A fire called “desire” leapt into the depths of his grief, anger, unwillingness, and powerlessness, slowly burning, taking root and sprouting.
“Mode...” Another weak, determined whisper came from Mu Qing, as if searching for something even in her sleep. Mode was moved, kneeling beside her.
“All right, all right, I’m here.” Mode gently stroked Mu Qing’s cheek, guiding the black fire from her sunglasses into the black cord around his wrist.
Sensing the relief, Mu Qing curled up, her hands flailing as if reaching for something, her soft cries revealing fragility and unease.
After some hesitation, Mode placed his left hand in Mu Qing’s bandaged hands.

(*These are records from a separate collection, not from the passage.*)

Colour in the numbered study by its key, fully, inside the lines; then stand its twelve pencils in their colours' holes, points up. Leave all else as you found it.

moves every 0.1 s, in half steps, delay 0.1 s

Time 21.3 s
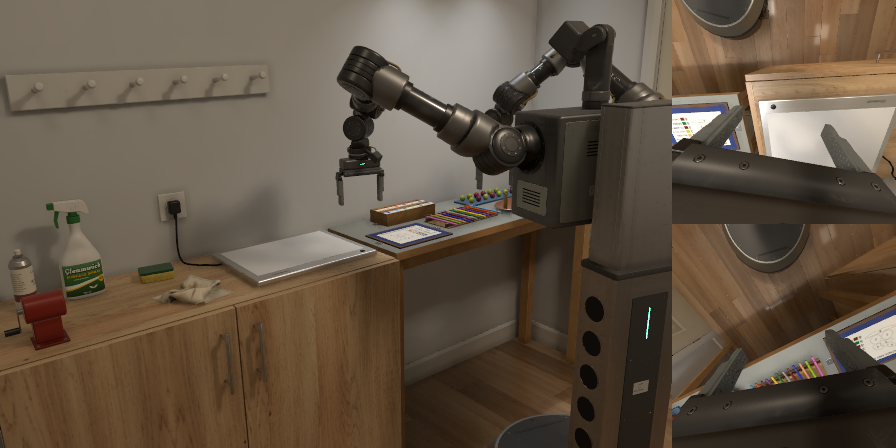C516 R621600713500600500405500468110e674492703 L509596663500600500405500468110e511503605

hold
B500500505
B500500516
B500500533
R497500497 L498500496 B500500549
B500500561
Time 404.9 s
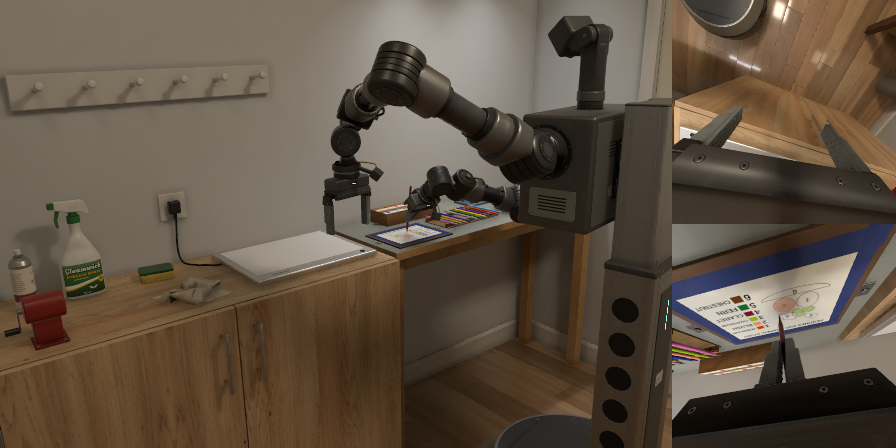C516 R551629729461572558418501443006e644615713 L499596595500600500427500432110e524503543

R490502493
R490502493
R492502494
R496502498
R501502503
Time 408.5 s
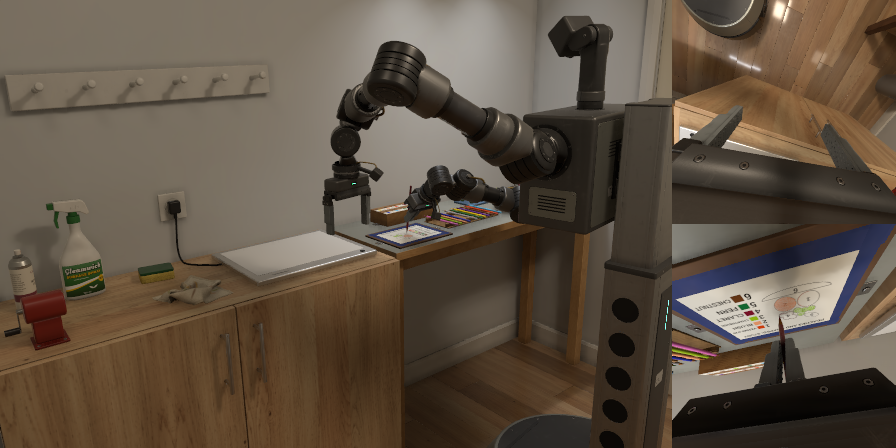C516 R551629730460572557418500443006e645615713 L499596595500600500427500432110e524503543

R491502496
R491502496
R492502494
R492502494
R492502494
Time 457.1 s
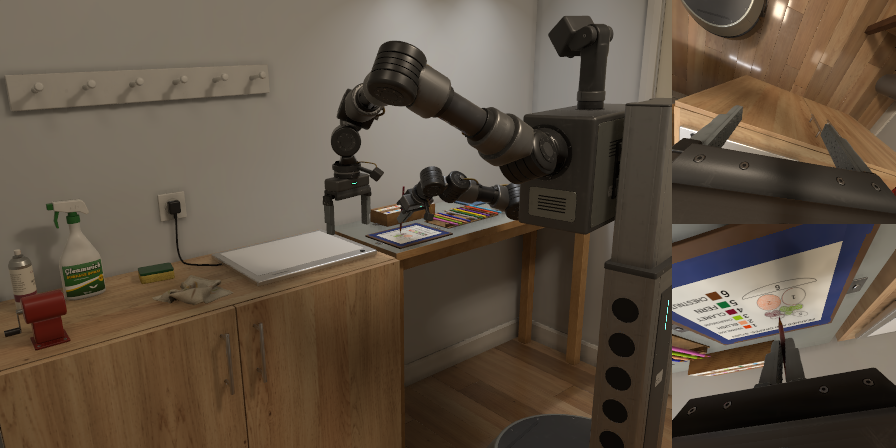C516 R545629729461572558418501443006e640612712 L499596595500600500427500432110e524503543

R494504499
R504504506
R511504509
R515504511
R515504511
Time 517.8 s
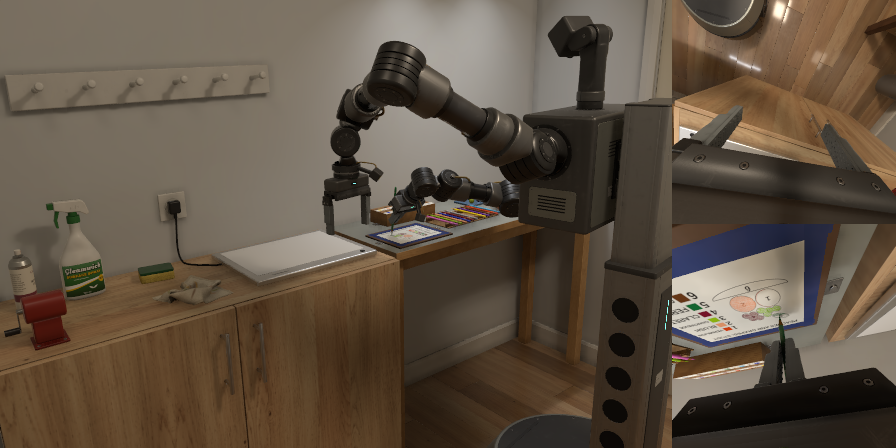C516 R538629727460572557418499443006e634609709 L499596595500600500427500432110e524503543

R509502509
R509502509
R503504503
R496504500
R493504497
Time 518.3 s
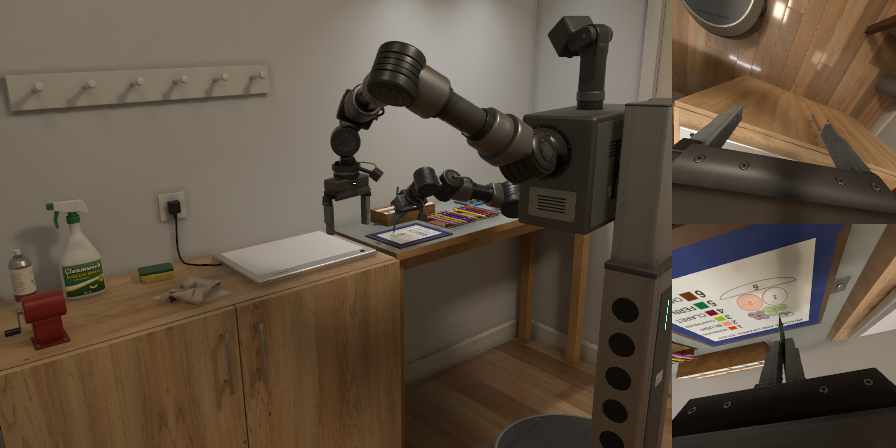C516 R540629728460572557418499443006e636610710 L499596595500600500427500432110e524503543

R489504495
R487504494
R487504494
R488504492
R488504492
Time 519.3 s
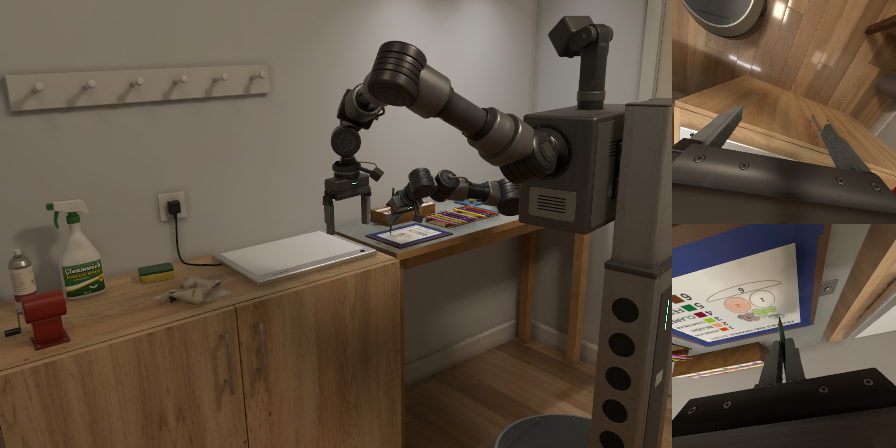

Like a drowning cub grasping a drifting branch, Mu Qing clung tightly to Mode’s left hand, no longer trembling, her breathing growing steady.
Shielding the weirdness of the black fire and the cord, Mode appeared simply to be soothing a sister after a nightmare.
After a long time, the sounds of battle and explosions faded, Mode ceased guiding and absorbing the black fire, withdrawing his left hand from Mu Qing’s embrace. He took the blanket Zhu Xiaoyu had prepared and covered Mu Qing.
“The area is cleared; we’re ready to depart,” Zhu Xiaoyu, still weak, approached, handing Mode a bottle of nutritional supplement.
“I’ll go report to the class leader,” Mode replied, setting the supplement by Mu Qing’s bedside and returning to the school bus circle.